Monday, April 20, 2015

Li Lu lecture at Columbia (2006)
http://www.youtube.com/watch?v=lot9BnFgO3k&t=0m1s

I thought some of the folks on this board might be interested in this 2006 lecture from Li Lu, who manages much of Charlie Munger’s wealth, wrote the forward for Poor Charlie’s Almanack, and has even been mentioned as a possible future Berkshire portfolio manager. It was also Lu that brought the BYD idea to Munger.

What makes this lecture special, in my view, is that 1) Lu rarely speaks in public, and 2) In addition to the value investing “basics” (Viewing stocks as businesses, using Mr. Market to your advantage, demanding a “huge” Margin of Safety, and investing with a long time horizon) Lu actually provides great insight on some of the not-so-obvious things that impact investing success or failure.

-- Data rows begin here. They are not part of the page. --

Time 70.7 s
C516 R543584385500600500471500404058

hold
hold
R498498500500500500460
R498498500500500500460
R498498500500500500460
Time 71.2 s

He even provides some decently detailed real life investments from his past.

Hard to believe, but this video only has 520 views!

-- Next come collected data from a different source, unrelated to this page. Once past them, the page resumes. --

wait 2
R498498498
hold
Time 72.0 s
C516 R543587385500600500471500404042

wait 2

Some of my notes are below:

• Lu was Inspired by a Buffett guest lecture when he was a student at Columbia.
• Came from China, had no money, no connections, and significant of student debt.
• Believes you must be a learning machine and build up an encyclopedia-like mental database of each industry.
• Lu believes that 95% of investors are either 1) not trying to be value investors, or 2) are trying to be value investors, but do not have the temperament/discipline to be real value investors. He thinks only about 5% of investors are truly disciplined value investors.
• He argues that independent thinking is unnatural. Groupthink is what helped humans survive for millions of years, and people who truly think independently are actually quite rare and probably have some sort of genetic mutation.
• Lu loves Value Line, regularly checks 52 week lows.
• When below book value, he becomes very interested in what the book value actually consists of.
• He says you have better odds of finding bargains among stocks that aren't widely covered.
• If your business is in a lawsuit, read every single page of the filing. You must act like a fanatic investigative journalist.
• CEOs leave clues about their true selves in annual reports, conference calls, interviews, etc. If you did deep enough into the commentary, the true nature of the CEO’s personality/temperament will reveal itself.
• Most ideas involved a few weeks of all-day-and-all-night due diligence before initial investment.
• Long term investing allows you to have huge amounts of unrealized capital gains, which means those deferred taxes can essentially be thought of as an interest- free government loan, leveraging your position 40%-50%.
• All about companies where moat is going to KEEP WIDENING! 
• Lu thinks Bloomburg is a phenomenal business, the way it hooks people, and that they have insane pricing power.